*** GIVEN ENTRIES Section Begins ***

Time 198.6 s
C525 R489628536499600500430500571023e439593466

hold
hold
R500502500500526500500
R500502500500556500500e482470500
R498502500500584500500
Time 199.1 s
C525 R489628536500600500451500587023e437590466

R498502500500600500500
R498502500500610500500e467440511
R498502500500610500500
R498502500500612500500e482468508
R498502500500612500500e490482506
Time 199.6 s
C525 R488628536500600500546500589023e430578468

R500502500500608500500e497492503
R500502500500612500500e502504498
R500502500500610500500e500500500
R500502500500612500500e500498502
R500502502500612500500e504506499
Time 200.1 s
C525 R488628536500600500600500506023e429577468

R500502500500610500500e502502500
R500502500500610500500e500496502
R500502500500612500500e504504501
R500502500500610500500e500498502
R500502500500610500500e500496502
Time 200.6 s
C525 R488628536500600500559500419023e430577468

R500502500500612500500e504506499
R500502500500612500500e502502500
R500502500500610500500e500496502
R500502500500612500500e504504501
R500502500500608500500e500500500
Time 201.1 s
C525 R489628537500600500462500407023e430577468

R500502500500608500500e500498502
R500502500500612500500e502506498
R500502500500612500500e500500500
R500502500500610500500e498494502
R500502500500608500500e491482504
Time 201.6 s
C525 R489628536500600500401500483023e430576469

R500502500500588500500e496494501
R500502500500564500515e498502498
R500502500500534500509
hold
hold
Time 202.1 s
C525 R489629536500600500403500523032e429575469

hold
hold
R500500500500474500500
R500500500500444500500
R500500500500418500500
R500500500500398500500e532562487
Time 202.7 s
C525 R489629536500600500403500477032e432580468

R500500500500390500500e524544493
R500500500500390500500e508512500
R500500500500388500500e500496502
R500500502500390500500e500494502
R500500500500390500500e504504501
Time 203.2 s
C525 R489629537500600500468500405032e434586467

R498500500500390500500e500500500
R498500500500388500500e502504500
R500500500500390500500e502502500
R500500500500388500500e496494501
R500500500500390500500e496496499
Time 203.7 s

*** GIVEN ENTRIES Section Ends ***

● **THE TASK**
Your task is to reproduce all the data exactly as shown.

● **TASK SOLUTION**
Time 198.6 s
C525 R489628536499600500430500571023e439593466

hold
hold
R500502500500526500500
R500502500500556500500e482470500
R498502500500584500500
Time 199.1 s
C525 R489628536500600500451500587023e437590466

R498502500500600500500
R498502500500610500500e467440511
R498502500500610500500
R498502500500612500500e482468508
R498502500500612500500e490482506
Time 199.6 s
C525 R488628536500600500546500589023e430578468

R500502500500608500500e497492503
R500502500500612500500e502504498
R500502500500610500500e500500500
R500502500500612500500e500498502
R500502502500612500500e504506499
Time 200.1 s
C525 R488628536500600500600500506023e429577468

R500502500500610500500e502502500
R500502500500610500500e500496502
R500502500500612500500e504504501
R500502500500610500500e500498502
R500502500500610500500e500496502
Time 200.6 s
C525 R488628536500600500559500419023e430577468

R500502500500612500500e504506499
R500502500500612500500e502502500
R500502500500610500500e500496502
R500502500500612500500e504504501
R500502500500608500500e500500500
Time 201.1 s
C525 R489628537500600500462500407023e430577468

R500502500500608500500e500498502
R500502500500612500500e502506498
R500502500500612500500e500500500
R500502500500610500500e498494502
R500502500500608500500e491482504
Time 201.6 s
C525 R489628536500600500401500483023e430576469

R500502500500588500500e496494501
R500502500500564500515e498502498
R500502500500534500509
hold
hold
Time 202.1 s
C525 R489629536500600500403500523032e429575469

hold
hold
R500500500500474500500
R500500500500444500500
R500500500500418500500
R500500500500398500500e532562487
Time 202.7 s
C525 R489629536500600500403500477032e432580468

R500500500500390500500e524544493
R500500500500390500500e508512500
R500500500500388500500e500496502
R500500502500390500500e500494502
R500500500500390500500e504504501
Time 203.2 s
C525 R489629537500600500468500405032e434586467

R498500500500390500500e500500500
R498500500500388500500e502504500
R500500500500390500500e502502500
R500500500500388500500e496494501
R500500500500390500500e496496499
Time 203.7 s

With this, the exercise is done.